A more implicit holiday theme throughout the movie is generosity. We see Hagrid alert Harry of the first dragon challenge; Harry then alerts Cedric and Cedric reciprocates the gesture by letting Harry know how to open the egg. Hagrid feels protective of Harry and, knowing the danger he is about to face, gives Harry generous information to protect him. Harry, being the upstanding character that he is, feels Cedric needs the same advantage that all of the other competitors are getting. In the giving spirit that spreads around, Cedric feels a bond to Harry and hints to him about the egg clue in the second challenge. The generosity started by Hagrid spread throughout the whole movie, a theme common in many of our holiday classics.

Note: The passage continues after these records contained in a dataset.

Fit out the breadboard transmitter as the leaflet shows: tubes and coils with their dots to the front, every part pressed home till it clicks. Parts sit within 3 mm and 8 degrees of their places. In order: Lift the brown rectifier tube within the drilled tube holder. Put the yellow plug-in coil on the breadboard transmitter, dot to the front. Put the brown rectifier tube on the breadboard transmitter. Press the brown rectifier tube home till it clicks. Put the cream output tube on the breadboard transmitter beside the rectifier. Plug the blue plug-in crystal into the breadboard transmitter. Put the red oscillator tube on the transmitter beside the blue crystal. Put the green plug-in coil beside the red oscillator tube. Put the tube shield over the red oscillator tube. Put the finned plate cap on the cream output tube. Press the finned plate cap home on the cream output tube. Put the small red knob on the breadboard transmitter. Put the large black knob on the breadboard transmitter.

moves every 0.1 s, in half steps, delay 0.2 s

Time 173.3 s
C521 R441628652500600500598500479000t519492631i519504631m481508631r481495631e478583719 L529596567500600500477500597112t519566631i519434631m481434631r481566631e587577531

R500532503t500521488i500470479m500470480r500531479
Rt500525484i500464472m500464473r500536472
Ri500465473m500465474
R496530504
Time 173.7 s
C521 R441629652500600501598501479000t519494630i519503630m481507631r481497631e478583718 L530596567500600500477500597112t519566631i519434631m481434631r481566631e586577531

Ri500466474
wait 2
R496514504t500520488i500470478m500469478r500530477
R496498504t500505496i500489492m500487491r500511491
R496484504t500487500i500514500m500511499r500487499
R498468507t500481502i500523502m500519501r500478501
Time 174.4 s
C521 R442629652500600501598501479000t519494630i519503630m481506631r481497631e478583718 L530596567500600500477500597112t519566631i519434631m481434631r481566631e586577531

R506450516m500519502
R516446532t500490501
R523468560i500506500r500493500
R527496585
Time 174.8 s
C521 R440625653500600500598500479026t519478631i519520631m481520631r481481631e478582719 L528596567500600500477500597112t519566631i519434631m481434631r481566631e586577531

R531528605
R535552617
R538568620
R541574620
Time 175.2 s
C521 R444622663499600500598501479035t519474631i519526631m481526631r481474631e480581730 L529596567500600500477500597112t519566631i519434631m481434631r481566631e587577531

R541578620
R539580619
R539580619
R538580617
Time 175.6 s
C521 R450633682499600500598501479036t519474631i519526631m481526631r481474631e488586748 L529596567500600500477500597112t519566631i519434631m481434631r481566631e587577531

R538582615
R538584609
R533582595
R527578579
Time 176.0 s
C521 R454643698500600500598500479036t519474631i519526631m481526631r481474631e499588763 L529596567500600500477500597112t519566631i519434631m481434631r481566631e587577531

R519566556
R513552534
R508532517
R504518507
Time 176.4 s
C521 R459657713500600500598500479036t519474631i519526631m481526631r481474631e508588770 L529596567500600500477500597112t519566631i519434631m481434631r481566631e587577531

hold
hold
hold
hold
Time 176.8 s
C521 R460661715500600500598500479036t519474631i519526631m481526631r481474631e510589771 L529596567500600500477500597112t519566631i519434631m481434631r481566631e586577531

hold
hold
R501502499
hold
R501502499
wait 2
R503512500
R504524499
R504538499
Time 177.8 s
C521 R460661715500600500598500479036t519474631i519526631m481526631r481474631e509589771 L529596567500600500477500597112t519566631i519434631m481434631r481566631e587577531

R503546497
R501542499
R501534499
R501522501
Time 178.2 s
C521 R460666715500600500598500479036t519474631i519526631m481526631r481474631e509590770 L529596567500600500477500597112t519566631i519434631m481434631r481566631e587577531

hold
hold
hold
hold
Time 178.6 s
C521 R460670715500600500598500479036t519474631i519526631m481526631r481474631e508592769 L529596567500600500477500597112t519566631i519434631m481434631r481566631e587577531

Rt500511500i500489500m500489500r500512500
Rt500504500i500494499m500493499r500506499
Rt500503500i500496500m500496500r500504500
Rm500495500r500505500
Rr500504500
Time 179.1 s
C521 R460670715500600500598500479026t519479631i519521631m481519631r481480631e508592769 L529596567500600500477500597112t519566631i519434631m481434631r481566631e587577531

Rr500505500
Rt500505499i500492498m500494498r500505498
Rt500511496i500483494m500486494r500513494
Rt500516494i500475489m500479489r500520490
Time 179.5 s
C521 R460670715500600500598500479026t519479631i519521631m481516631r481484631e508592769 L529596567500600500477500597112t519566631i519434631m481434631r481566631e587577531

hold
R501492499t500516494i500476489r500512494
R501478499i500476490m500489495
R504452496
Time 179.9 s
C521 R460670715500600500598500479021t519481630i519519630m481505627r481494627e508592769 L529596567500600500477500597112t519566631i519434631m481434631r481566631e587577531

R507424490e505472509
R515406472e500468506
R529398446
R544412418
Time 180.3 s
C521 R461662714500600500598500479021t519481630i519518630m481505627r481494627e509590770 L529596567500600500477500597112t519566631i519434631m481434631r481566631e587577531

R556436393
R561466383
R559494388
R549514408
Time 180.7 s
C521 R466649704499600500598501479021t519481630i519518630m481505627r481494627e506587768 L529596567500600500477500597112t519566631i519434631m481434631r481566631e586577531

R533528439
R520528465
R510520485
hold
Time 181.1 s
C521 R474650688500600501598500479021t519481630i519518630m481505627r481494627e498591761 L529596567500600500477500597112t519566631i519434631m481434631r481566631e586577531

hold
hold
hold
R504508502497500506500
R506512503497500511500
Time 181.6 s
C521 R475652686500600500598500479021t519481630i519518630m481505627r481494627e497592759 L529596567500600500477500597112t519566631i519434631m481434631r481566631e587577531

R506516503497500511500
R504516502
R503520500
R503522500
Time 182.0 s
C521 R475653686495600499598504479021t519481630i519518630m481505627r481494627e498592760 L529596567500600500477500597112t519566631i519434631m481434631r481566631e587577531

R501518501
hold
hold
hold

In the second task, Harry also displays the beloved holiday theme of selflessness. Harry gets to spend some lovely time in the murky and dangerous waters of the Hogwarts lake. He’s searching for Ron, who’s been tied underwater in an unknown location. I do always wonder if they had a safety plan in place for this task because I would not be too happy to be dragged into it as a friend of a competitor. Anyways, when Harry gets to the destination of the captured and sees Fleur’s sister with no one to save her, he chooses to rescue both Ron and the sister. The mermaids do not like this plan and try to attack Harry. Harry struggles to the surface, nearly drowning as his gills are wearing off, but acts selflessly in trying to save a competitor’s sister. It was a rather silly move, though, because Hogwarts wasn’t going to just leave the friends in the lake if no one saved them.

The final poignant theme I want to touch on is that of sharing. After months that honestly just seem awful, Harry has finally reached the end of the competition. His last task before him is the maze. Only Harry and Cedric make it to the end, but Cedric owes Harry for saving him from previous danger in the hedges. As they both rush toward the cup, they decide that they should share in the glory together. Unfortunately, this idea ended up not working out for Cedric, but still, the sentiment is nice.

I want to conclude my ode to the holiday-ness of “Harry Potter and the Goblet of Fire'' by mentioning the whole ambiance. A cloudy sky backdrops much of the setting and flecks of snow are often falling around the grounds. The common room is seriously winter room goals, and I can picture myself getting warm by the large fireplace, or maybe even off of the heat from a dragon’s flame. I can’t end this piece without mentioning the uncanny resemblance Dumbledore has to Santa nor the love in the air between Harry and Cho. At your next Christmas gathering, when someone suggests “Elf,” I recommend that you think outside the box and instead turn on “Harry Potter and the Goblet of Fire.”